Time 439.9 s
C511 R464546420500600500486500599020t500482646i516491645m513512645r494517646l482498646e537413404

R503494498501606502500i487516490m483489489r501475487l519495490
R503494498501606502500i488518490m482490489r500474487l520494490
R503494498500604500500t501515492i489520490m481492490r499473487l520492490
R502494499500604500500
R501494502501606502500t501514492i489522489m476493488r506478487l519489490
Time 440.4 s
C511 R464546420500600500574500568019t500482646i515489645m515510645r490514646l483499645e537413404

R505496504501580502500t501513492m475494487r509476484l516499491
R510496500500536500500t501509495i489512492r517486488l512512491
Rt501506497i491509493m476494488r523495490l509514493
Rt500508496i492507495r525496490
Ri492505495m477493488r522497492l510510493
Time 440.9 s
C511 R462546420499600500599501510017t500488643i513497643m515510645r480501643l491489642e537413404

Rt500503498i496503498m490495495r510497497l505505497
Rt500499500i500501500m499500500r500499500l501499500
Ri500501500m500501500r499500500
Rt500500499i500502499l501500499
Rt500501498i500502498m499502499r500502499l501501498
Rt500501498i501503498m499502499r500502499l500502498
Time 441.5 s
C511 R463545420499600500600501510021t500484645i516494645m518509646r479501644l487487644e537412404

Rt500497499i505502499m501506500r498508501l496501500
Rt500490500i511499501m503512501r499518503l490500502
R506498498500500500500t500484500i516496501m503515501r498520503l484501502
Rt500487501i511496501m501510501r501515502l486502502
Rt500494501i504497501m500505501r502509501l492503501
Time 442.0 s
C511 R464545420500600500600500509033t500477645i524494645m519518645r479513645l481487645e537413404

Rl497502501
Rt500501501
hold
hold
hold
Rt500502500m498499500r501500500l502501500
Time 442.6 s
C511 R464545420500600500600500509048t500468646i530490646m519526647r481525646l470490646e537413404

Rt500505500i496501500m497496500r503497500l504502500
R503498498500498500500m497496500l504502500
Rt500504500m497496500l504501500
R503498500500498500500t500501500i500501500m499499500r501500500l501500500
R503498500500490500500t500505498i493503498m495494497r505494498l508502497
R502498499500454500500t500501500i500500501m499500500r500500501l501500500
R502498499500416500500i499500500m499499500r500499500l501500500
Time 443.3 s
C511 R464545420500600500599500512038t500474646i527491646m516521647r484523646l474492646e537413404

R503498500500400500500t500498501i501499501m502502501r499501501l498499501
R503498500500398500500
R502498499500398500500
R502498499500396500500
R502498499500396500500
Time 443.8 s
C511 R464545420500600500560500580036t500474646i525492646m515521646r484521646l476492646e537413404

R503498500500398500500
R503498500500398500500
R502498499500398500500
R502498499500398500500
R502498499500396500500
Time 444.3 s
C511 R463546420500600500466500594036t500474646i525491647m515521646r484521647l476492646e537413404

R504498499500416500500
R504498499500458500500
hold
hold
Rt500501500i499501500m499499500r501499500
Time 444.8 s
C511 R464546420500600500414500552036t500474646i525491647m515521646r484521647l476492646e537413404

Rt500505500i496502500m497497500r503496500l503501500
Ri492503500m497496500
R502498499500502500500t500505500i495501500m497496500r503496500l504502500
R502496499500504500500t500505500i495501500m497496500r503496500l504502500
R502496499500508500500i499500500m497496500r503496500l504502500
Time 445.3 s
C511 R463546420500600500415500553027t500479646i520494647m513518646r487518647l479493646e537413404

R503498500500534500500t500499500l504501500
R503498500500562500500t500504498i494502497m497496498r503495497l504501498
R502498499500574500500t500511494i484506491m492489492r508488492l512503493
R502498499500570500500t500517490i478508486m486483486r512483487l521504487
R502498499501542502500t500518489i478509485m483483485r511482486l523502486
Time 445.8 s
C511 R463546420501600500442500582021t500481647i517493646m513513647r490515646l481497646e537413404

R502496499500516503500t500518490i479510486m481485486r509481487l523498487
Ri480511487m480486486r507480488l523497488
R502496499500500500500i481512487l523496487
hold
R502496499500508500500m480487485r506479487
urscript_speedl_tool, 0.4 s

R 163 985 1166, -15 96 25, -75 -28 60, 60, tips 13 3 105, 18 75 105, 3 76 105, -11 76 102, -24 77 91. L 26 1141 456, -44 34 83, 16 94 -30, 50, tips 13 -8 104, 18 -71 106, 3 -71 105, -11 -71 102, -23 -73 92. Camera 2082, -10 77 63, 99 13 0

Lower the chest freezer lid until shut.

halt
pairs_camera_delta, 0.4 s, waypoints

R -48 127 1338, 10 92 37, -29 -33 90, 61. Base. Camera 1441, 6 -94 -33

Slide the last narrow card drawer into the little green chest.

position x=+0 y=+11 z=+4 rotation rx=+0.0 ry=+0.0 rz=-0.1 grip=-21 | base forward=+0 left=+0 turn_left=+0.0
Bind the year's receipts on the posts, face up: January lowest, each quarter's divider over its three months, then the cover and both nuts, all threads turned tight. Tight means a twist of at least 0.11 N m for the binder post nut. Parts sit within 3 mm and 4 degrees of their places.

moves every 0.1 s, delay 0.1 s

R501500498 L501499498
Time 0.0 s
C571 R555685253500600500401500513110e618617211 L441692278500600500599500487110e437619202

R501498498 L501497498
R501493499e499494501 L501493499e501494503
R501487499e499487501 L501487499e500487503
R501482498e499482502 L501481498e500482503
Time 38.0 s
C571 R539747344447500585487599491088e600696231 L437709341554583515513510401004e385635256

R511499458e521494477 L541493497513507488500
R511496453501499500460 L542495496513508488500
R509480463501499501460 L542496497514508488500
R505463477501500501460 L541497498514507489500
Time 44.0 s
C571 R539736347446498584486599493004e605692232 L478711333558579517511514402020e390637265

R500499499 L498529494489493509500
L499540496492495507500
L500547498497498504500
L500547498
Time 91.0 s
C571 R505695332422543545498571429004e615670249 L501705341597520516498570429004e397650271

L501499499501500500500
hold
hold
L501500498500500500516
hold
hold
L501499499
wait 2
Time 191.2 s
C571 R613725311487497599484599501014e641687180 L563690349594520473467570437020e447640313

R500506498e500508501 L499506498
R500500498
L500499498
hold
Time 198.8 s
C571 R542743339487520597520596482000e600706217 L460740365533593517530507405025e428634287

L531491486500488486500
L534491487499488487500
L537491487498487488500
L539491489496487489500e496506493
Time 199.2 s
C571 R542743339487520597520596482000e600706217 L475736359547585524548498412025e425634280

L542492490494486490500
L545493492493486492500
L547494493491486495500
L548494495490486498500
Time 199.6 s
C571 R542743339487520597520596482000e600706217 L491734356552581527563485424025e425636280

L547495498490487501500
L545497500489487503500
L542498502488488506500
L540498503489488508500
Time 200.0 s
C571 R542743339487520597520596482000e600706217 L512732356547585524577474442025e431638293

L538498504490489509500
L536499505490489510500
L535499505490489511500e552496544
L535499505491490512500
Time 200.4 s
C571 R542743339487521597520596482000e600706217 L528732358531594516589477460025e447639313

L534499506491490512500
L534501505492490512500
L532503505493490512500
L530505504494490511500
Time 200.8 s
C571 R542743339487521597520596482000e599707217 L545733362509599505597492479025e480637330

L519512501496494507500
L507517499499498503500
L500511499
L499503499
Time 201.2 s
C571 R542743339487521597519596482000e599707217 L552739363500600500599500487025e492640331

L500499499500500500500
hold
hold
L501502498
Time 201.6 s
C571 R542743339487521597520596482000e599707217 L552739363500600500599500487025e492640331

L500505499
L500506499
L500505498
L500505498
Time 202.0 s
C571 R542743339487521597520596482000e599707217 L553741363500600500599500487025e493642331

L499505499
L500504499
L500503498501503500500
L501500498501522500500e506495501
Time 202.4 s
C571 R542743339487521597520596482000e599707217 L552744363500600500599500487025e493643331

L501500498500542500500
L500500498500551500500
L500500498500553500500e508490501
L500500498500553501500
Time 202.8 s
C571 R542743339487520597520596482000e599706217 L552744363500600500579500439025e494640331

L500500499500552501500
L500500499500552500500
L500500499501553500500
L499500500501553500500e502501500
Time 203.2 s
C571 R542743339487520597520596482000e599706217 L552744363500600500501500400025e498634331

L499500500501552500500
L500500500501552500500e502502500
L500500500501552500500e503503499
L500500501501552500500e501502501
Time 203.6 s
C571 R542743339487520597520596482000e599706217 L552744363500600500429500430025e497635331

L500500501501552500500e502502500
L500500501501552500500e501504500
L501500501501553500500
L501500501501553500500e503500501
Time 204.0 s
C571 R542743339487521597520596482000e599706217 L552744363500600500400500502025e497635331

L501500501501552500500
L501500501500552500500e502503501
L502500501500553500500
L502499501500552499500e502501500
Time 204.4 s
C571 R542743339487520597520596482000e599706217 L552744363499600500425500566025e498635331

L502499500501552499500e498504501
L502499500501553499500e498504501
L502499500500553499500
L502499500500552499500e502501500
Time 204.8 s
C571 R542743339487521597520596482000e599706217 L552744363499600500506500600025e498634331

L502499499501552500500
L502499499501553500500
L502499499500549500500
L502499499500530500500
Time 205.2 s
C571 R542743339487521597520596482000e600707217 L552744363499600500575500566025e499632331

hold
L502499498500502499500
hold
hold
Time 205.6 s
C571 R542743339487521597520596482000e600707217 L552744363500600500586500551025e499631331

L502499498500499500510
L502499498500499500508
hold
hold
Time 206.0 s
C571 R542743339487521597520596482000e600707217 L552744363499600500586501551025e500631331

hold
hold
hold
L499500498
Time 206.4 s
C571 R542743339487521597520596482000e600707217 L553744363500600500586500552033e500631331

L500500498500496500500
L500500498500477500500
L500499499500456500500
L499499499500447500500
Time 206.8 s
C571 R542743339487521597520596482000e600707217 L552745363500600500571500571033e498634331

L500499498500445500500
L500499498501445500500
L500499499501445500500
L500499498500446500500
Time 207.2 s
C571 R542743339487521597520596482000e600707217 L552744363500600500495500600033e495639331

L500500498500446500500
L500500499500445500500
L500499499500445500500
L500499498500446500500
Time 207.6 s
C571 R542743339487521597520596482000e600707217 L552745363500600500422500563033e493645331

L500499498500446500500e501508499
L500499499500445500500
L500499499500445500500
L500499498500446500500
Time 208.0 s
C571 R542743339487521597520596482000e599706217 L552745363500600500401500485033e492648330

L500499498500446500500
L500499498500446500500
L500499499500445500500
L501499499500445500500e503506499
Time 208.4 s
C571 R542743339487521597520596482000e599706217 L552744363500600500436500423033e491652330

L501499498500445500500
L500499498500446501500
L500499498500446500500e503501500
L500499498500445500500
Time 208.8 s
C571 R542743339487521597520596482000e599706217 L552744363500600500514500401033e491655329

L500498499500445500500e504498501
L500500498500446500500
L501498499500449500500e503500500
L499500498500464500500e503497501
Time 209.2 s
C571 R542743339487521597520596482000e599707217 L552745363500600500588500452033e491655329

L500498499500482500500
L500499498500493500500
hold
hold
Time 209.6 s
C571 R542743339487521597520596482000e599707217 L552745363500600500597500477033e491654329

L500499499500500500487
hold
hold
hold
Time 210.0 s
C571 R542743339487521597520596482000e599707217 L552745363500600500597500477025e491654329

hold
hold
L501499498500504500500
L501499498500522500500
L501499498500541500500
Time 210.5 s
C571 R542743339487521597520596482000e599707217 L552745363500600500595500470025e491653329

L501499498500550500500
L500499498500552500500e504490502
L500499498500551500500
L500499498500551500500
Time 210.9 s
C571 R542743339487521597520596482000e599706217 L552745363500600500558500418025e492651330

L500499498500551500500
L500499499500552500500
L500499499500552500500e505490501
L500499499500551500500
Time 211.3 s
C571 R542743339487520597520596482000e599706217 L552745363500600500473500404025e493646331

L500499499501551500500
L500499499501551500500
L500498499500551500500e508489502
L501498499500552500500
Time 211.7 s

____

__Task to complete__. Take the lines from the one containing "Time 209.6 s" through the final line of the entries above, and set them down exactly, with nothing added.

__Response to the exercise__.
Time 209.6 s
C571 R542743339487521597520596482000e599707217 L552745363500600500597500477033e491654329

L500499499500500500487
hold
hold
hold
Time 210.0 s
C571 R542743339487521597520596482000e599707217 L552745363500600500597500477025e491654329

hold
hold
L501499498500504500500
L501499498500522500500
L501499498500541500500
Time 210.5 s
C571 R542743339487521597520596482000e599707217 L552745363500600500595500470025e491653329

L501499498500550500500
L500499498500552500500e504490502
L500499498500551500500
L500499498500551500500
Time 210.9 s
C571 R542743339487521597520596482000e599706217 L552745363500600500558500418025e492651330

L500499498500551500500
L500499499500552500500
L500499499500552500500e505490501
L500499499500551500500
Time 211.3 s
C571 R542743339487520597520596482000e599706217 L552745363500600500473500404025e493646331

L500499499501551500500
L500499499501551500500
L500498499500551500500e508489502
L501498499500552500500
Time 211.7 s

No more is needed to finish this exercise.